As some of you may know, my husband Jason Busch writes the sourcing blog SpendMatters. In his role as Editor of that blog he invariably gets invited to all sorts of conferences, trade shows, analyst meetings and industry association round table discussions. And as a regular commentator on his blog, Jason drags me along to a few of the local events if he thinks I might find them interesting. So when he mentioned that IACCM (International Association for Contract and Commercial Management) and the affable Tim Cummins would discuss The Future of Contracting, I thought well, this ought to be interesting.

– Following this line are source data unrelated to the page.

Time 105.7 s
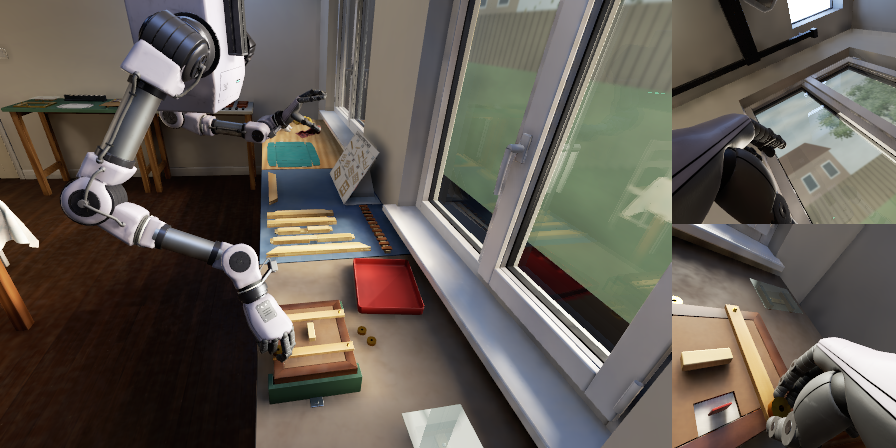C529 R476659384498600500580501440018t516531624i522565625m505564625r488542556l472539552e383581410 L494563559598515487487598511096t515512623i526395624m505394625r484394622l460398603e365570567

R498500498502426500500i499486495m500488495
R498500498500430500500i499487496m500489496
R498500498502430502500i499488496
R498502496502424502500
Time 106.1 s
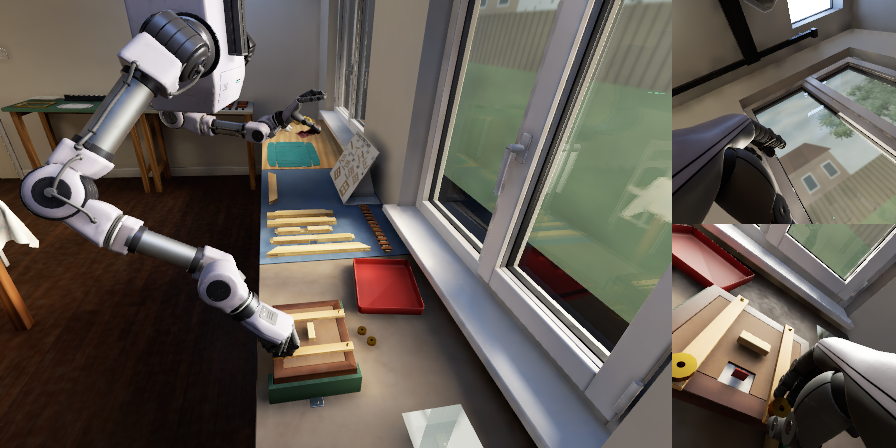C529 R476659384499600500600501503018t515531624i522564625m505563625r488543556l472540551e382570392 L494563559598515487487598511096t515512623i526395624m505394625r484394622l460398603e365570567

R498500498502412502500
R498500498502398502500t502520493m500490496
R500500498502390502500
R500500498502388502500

Now just to clarify, I don’t care to spend my morning with a bunch of attorneys discussing the pros and cons of indemnity clauses mind you, but this group included a nice mix of contract managers, negotiation consultants, sourcing directors and of course, attorneys. And the conversation covered several interesting topics including the future of global contracts given the current economic environment as well as reference to a study put on by IACCM examining the “most admired companies from a negotiation stand-point. Tim Cummins, the President and CEO of the organization, shared with us a “sneak peak of the Top 10 companies from a sell side perspective as well as a Top 10 list of companies from a buy-side perspective. We promise not to give away the survey results as they have not yet been released publicly. But what we can tell you is that 7/10 companies listed on the buy-side list of “2009 Negotiation Most Admired are also in MetalMiner’s top 100 visitors! By the way, some of the parameters used to judge the companies included: flexibility, degree of preparation for negotiations, rapid response, team player mentality and more controversially “get their way. (Companies who made the list scored low on that last point)

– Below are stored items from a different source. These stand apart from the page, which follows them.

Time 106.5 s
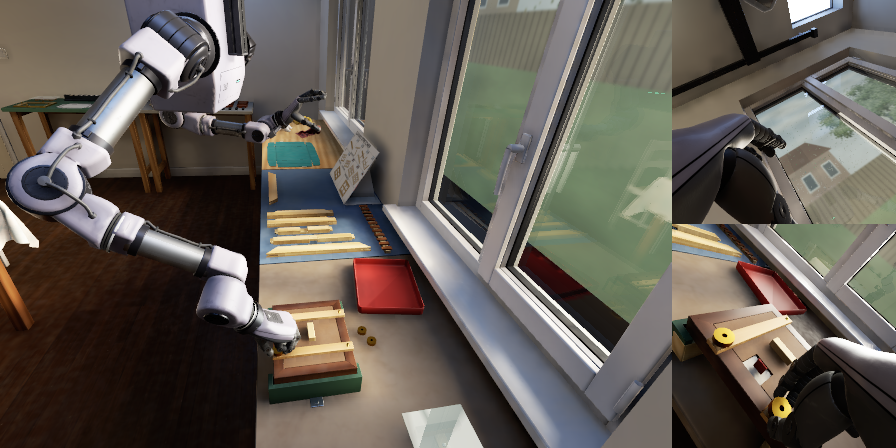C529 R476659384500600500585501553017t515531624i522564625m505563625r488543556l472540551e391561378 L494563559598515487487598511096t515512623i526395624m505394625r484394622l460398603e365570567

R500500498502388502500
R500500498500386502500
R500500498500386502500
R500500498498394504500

So what you might say? Actually, the results should not come as a surprise to us. Here are my conclusions on what it tells us:

  1. Good buying organizations, the ones companies want to be selling to do their homework and seek out relevant information frequently (including information on global metals markets)
  2. One would expect the Most Admired to come from multiple industries and they do (e.g. high tech to aerospace to consulting to oil and gas) however, we would not have expected to see that same type of mix among top MetalMiner readers (particularly the high-tech companies even though they buy metal)
  3. Last, not only are many of those companies reading MetalMiner, they are also subscribers to the MetalMiner IndX(SM) which we hope will one day serve as a contracting tool for well, negotiations!

IACCM will likely draw many more conclusions once they go public with the survey results. We’ll cover the findings here too.